Since the conservation of momentum is directionally invariant, the momentum equation may be in any direction. In HEC-RAS, momentum is computed normal to each face.

2)

$\begin{array}{l}\displaystyle \displaystyle \frac{\partial u_N}{\partial t} + (\boldsymbol{V} \cdot \nabla ) u_N - f_c u_T = -g \frac{\partial z_s}{\partial N} + \frac{1}{h} \nabla \cdot (\boldsymbol{\nu}_t h \nabla u_N) - \left[ \frac{1}{\rho h} \nabla \cdot \left( h \boldsymbol{D} \right) \right] \cdot \boldsymbol{n} - \frac{\tau_{b,N}}{\rho R} + \frac{\tau_{s,N}}{\rho h} - \frac{1}{\rho} \frac{\partial p_a}{\partial N}- \left(a + b | \boldsymbol{V} | \right) u_N\end{array}$

Acceleration

The Eulerian acceleration terms on the left, can be condensed into a Lagrangian derivative acceleration term taken along the path moving with the velocity term:

3)	$\begin{array}{l}\displaystyle \displaystyle \frac{D \boldsymbol{V}}{Dt} = \frac{\partial \boldsymbol{V}}{\partial t} + (\boldsymbol{V} \cdot \nabla )\boldsymbol{V}\end{array}$

Other names usually given to this term are substantial, material and total derivative.
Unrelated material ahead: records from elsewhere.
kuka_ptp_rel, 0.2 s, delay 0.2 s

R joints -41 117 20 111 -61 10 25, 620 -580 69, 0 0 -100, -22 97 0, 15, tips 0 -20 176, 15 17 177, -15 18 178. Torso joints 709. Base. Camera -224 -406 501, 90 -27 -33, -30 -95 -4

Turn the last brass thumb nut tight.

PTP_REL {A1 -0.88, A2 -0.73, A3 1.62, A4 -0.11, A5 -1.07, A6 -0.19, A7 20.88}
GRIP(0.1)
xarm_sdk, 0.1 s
The use of the Lagrangian derivative will become evident in subsequent sections when it will be seen that its discretization reduces Courant number constraints and yields a more robust solution method.

Bottom Friction

The bottom shear stress is given by

4)	$\begin{array}{l}\displaystyle \displaystyle \boldsymbol{\tau_b} = \rho C_D \| \boldsymbol{V} \| \boldsymbol{V}\end{array}$

where $\begin{array}{l}\rho\end{array}$ is the water density and $\begin{array}{l}C_D\end{array}$ is the drag coefficient computed using the Manning’s roughness coefficient as

5)	$\begin{array}{l}\displaystyle \displaystyle C_D = \frac{n^2 g}{R^{1/3}}\end{array}$

where

$\begin{array}{l}n\end{array}$ : Manning's roughness coefficient [T/L^1/3]
$\begin{array}{l}R\end{array}$ : hydraulic radius [L]
$\begin{array}{l}g\end{array}$ : gravitational acceleration [L/T²]
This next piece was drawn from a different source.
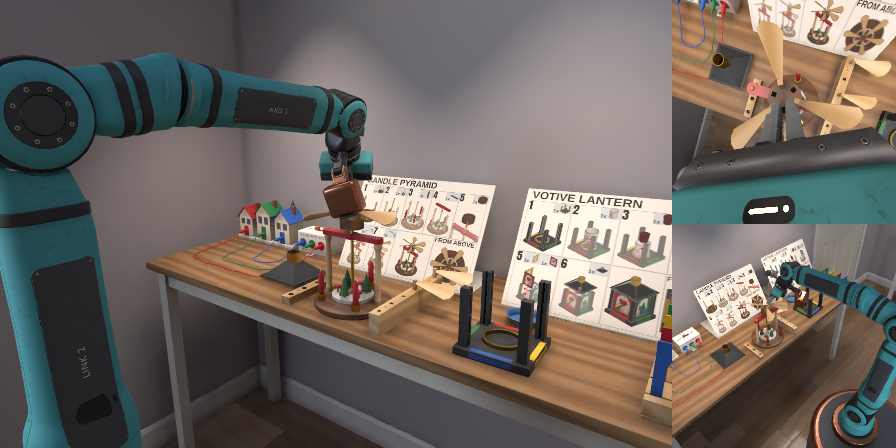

The drag coefficient, $\begin{array}{l}C_D\end{array}$ , is related to the nonlinear friction coefficient, $\begin{array}{l}c_f\end{array}$ , by

6)	$\begin{array}{l}\displaystyle \displaystyle c_f = \frac{C_D}{R} \| \boldsymbol{V} \| = \frac{n^2 g}{R^{4/3}} \| \boldsymbol{V} \|\end{array}$

The shear velocity is given by:

7)	$\begin{array}{l}\displaystyle \displaystyle u_* = \sqrt{\tau_b / \rho }\end{array}$

Coriolis Effect

The last term of the momentum equation relates to the Coriolis Effect. It accounts for the fact that the frame of reference of the equation is attached to the Earth, which is rotating around its axis. The vertical component of the Coriolis term is disregarded in agreement with the shallow water assumptions. The apparent horizontal force felt by any object in the rotating frame is proportional to the Coriolis parameter given by:

8)	$\begin{array}{l}\displaystyle \displaystyle f_c = 2 \omega \text{sin} \varphi\end{array}$

where $\begin{array}{l}\omega\end{array}$ = 0.00007292115855306587 1/s is the sidereal angular velocity of the Earth and $\begin{array}{l}\varphi\end{array}$ is the latitude.

Flow Drag

The linear and quadratic flow drag coefficients are designed to be generic and flexible so that they can be used to represent different processes such as flow drag through porous media or flow drag from larger flow obstructions such as vegetation, buildings, etc.